Master of Arts in Sustainable International Development

Introducing the world’s most eco-friendly camper van

A white van among palm trees
The Vitruvian Van, created by Christopher Ives, MA SID’11, in Florida (photo courtesy of Christopher Ives)
A white van in front of snow-covered mountains
The Vitruvian Van, created by Christopher Ives, MA SID’11, in front of the Grand Teton mountains (photo courtesy of Christopher Ives)

When communications professional Christopher Ives, MA SID’11, decided to transition his career in art and photography, he knew it would mean a complete lifestyle change. He left his position at a nonprofit, formed an LLC and began producing freelance stories and art projects for organizations with an emphasis on social and environmental sustainability.

The work takes him deep into pristine wilderness areas, from the Black Hills of South Dakota to high-altitude plateaus in northern Arizona. To support his new on-the-road career, he needed to upgrade from his trusty—but cramped—Subaru, to a vehicle that could serve as both home and office. The idea of a big, high-tech RV didn’t appeal to him, so he decided to customize a van to meet his needs and bring his sustainability values to life.

Christopher Ives, MA SID’11, holding a beer in the back of his van with his dog
Christopher Ives, MA SID’11, with his dog in his van (photo courtesy of Christopher Ives)

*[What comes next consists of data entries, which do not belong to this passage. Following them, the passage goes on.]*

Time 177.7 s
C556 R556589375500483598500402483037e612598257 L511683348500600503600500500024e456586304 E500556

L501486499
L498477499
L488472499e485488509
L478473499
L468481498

“I thought, what if I try to make the most eco-friendly ‘vanlife’ van in the world?” he says. “I wanted to be in the wilderness, and create more evocative stories and art to help people fall in love with these places. It made sense to me to make a place to live and work that was cohesive and connected to that idea.”

Ives spent over 1,000 hours researching every component of his camper van, tracking down nontoxic paint, cushions and insulation, and even plywood made with soy-based adhesives. “Every time I needed to add something, I put graduate-level research into it. Is it good for the environment? Is it good for people? Is it crazy expensive, or could other people do this, too? It took a year and I learned so much about materials and how those materials affect people and the planet in the process,” he says.

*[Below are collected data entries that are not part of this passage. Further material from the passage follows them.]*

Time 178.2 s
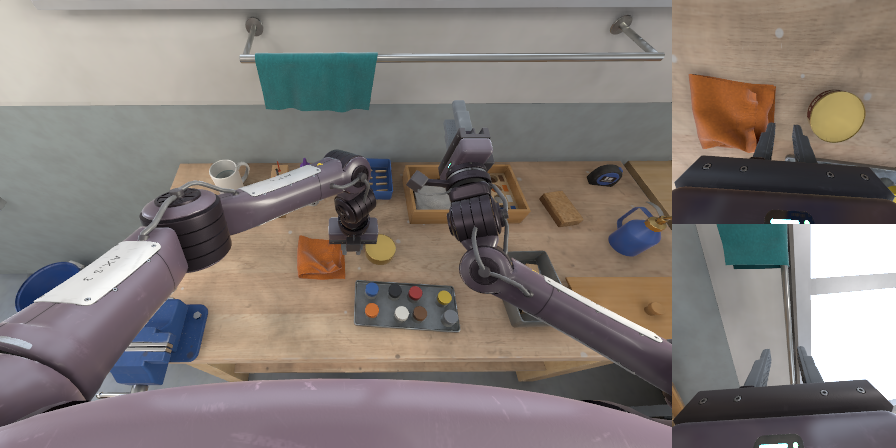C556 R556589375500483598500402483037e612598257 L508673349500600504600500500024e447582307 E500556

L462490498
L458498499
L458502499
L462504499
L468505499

The result is what he calls the Vitruvian Van. He’s created a detailed companion website,, which documents his building process and offers tips to those interested in doing something similar. With the pandemic continuing to curtail international travel, and movies like “Nomadland” inspiring people to take to the road, the RV industry has seen a huge boom. Ives hopes that the resources he provides will inspire some of those #vanlife travelers to adopt the sustainable practices he’s developed.

A table, padded seat, pillows, desk lamp inside a van
The interior of the Vitruvian Van (photo courtesy of Christopher Ives)
A laptop on a table inside of a van
Ives works for a variety of sustainability organizations from his van (photo courtesy of Christopher Ives)

Ives estimates that his van would qualify for LEED platinum-certification, were it a building. “I can tell you exactly how much water and gas I use. All my electricity is generated by driving. I’m bringing a natural, sustainable bubble out into the wilderness, and it feels really cohesive and integrated to the places I’m trying to document. If I’m doing a project about forest conservation, and I’m actually in the forest, the art – and the stories – are better.”

“Ten years ago, the Heller SID program helped educate me about intersectional systems of sustainability, and I’ve realized more and more, every day, how connected I am to that system—that ecosystem. Ecosystems aren’t just the environment; it’s about how we interact with the environment; how we act with our ‘ecos,’ our home.”